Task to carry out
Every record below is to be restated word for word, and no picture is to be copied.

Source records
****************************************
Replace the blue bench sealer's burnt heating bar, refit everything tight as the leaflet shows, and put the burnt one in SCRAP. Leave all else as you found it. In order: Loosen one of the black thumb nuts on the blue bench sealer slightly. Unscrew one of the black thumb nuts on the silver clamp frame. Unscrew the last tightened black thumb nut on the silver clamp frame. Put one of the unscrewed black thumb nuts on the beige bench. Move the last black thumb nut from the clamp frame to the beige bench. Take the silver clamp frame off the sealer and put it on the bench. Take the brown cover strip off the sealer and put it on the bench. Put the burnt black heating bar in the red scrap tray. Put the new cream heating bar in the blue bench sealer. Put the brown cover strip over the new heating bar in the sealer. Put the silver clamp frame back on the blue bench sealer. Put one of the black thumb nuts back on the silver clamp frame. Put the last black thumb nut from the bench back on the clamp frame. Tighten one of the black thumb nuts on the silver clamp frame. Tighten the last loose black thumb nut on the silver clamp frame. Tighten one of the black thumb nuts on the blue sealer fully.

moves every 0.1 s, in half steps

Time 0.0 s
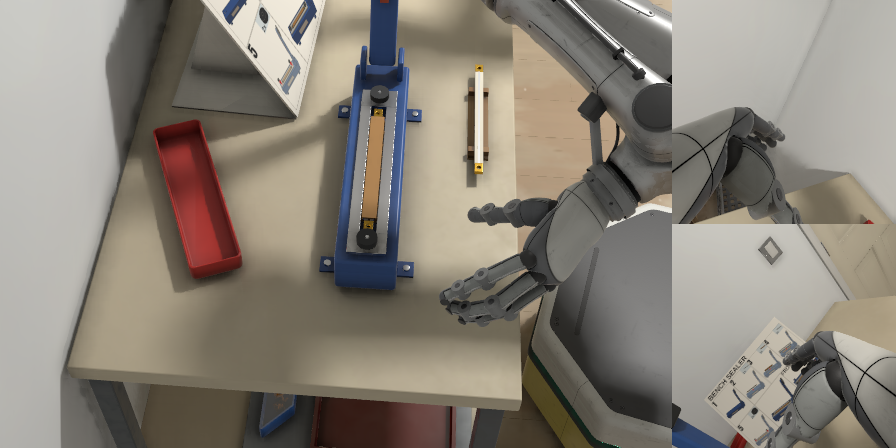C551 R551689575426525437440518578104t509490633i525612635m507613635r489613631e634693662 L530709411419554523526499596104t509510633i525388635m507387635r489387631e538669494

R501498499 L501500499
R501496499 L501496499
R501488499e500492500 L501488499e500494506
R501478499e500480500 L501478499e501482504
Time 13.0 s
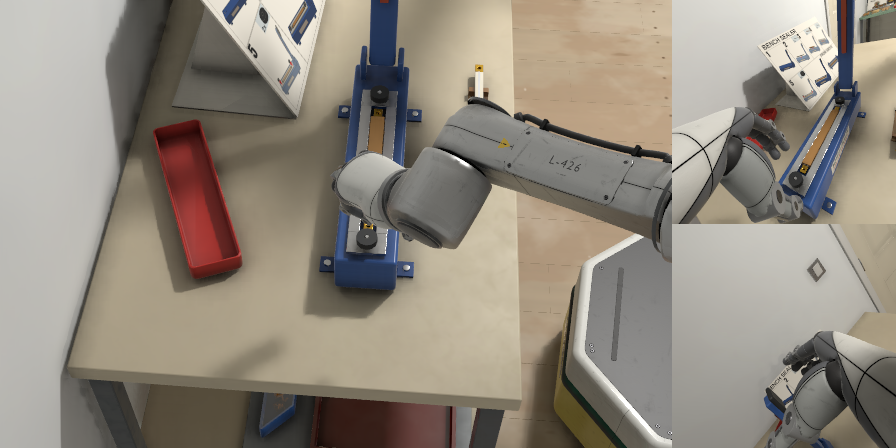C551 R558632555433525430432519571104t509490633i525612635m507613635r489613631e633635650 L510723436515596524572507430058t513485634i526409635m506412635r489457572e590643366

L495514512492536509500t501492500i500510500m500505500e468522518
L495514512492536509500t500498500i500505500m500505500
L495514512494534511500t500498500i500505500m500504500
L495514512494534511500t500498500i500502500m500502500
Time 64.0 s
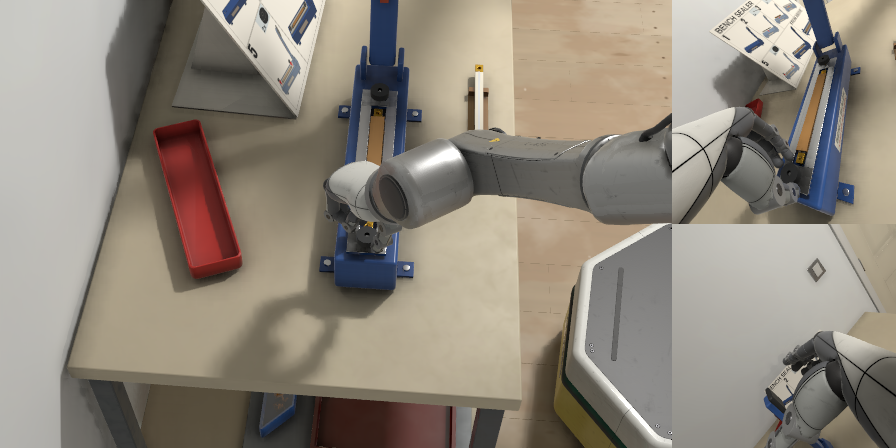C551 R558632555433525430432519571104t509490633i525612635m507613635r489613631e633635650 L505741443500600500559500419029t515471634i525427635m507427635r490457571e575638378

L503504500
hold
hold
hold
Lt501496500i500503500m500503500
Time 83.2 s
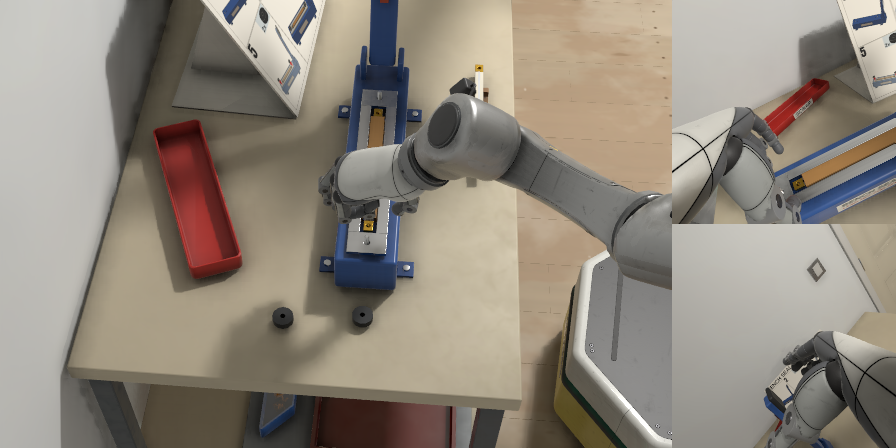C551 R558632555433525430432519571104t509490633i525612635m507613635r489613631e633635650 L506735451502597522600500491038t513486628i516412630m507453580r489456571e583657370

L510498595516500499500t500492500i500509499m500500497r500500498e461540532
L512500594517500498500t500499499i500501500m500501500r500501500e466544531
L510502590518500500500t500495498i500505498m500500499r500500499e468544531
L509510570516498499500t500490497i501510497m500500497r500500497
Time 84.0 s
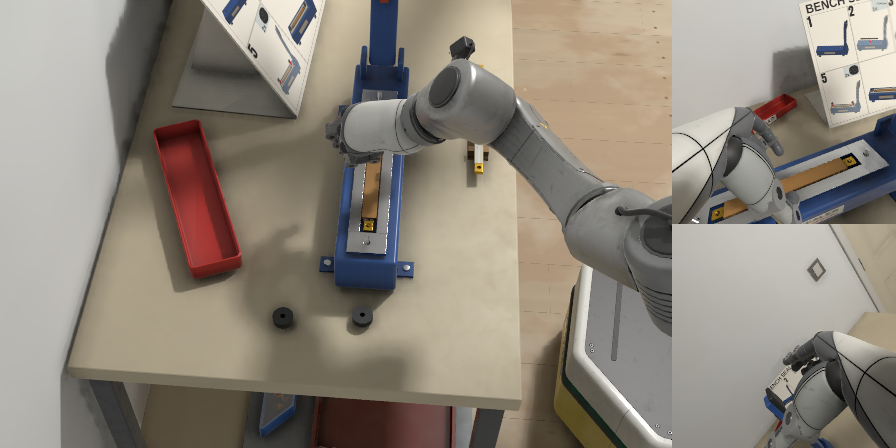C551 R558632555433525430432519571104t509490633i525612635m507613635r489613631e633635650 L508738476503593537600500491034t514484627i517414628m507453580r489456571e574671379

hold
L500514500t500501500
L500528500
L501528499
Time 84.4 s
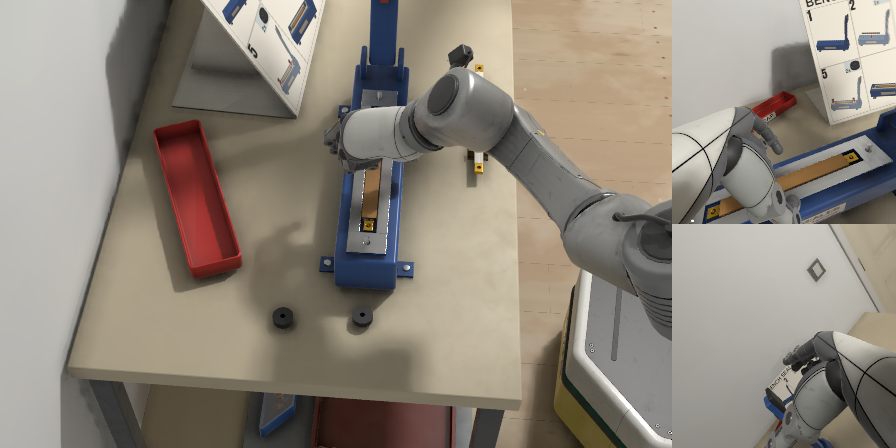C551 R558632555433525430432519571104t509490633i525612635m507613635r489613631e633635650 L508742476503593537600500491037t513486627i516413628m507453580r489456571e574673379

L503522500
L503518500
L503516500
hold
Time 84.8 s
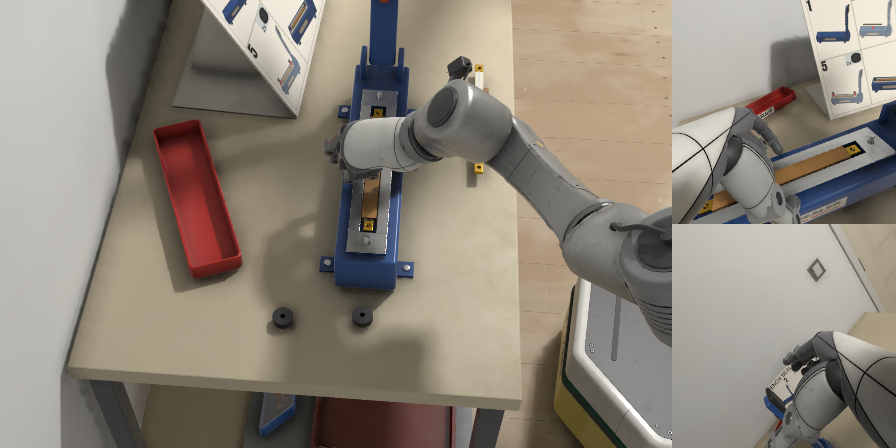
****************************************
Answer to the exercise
Replace the blue bench sealer's burnt heating bar, refit everything tight as the leaflet shows, and put the burnt one in SCRAP. Leave all else as you found it. In order: Loosen one of the black thumb nuts on the blue bench sealer slightly. Unscrew one of the black thumb nuts on the silver clamp frame. Unscrew the last tightened black thumb nut on the silver clamp frame. Put one of the unscrewed black thumb nuts on the beige bench. Move the last black thumb nut from the clamp frame to the beige bench. Take the silver clamp frame off the sealer and put it on the bench. Take the brown cover strip off the sealer and put it on the bench. Put the burnt black heating bar in the red scrap tray. Put the new cream heating bar in the blue bench sealer. Put the brown cover strip over the new heating bar in the sealer. Put the silver clamp frame back on the blue bench sealer. Put one of the black thumb nuts back on the silver clamp frame. Put the last black thumb nut from the bench back on the clamp frame. Tighten one of the black thumb nuts on the silver clamp frame. Tighten the last loose black thumb nut on the silver clamp frame. Tighten one of the black thumb nuts on the blue sealer fully.

moves every 0.1 s, in half steps

Time 0.0 s
C551 R551689575426525437440518578104t509490633i525612635m507613635r489613631e634693662 L530709411419554523526499596104t509510633i525388635m507387635r489387631e538669494

R501498499 L501500499
R501496499 L501496499
R501488499e500492500 L501488499e500494506
R501478499e500480500 L501478499e501482504
Time 13.0 s
C551 R558632555433525430432519571104t509490633i525612635m507613635r489613631e633635650 L510723436515596524572507430058t513485634i526409635m506412635r489457572e590643366

L495514512492536509500t501492500i500510500m500505500e468522518
L495514512492536509500t500498500i500505500m500505500
L495514512494534511500t500498500i500505500m500504500
L495514512494534511500t500498500i500502500m500502500
Time 64.0 s
C551 R558632555433525430432519571104t509490633i525612635m507613635r489613631e633635650 L505741443500600500559500419029t515471634i525427635m507427635r490457571e575638378

L503504500
hold
hold
hold
Lt501496500i500503500m500503500
Time 83.2 s
C551 R558632555433525430432519571104t509490633i525612635m507613635r489613631e633635650 L506735451502597522600500491038t513486628i516412630m507453580r489456571e583657370

L510498595516500499500t500492500i500509499m500500497r500500498e461540532
L512500594517500498500t500499499i500501500m500501500r500501500e466544531
L510502590518500500500t500495498i500505498m500500499r500500499e468544531
L509510570516498499500t500490497i501510497m500500497r500500497
Time 84.0 s
C551 R558632555433525430432519571104t509490633i525612635m507613635r489613631e633635650 L508738476503593537600500491034t514484627i517414628m507453580r489456571e574671379

hold
L500514500t500501500
L500528500
L501528499
Time 84.4 s
C551 R558632555433525430432519571104t509490633i525612635m507613635r489613631e633635650 L508742476503593537600500491037t513486627i516413628m507453580r489456571e574673379

L503522500
L503518500
L503516500
hold
Time 84.8 s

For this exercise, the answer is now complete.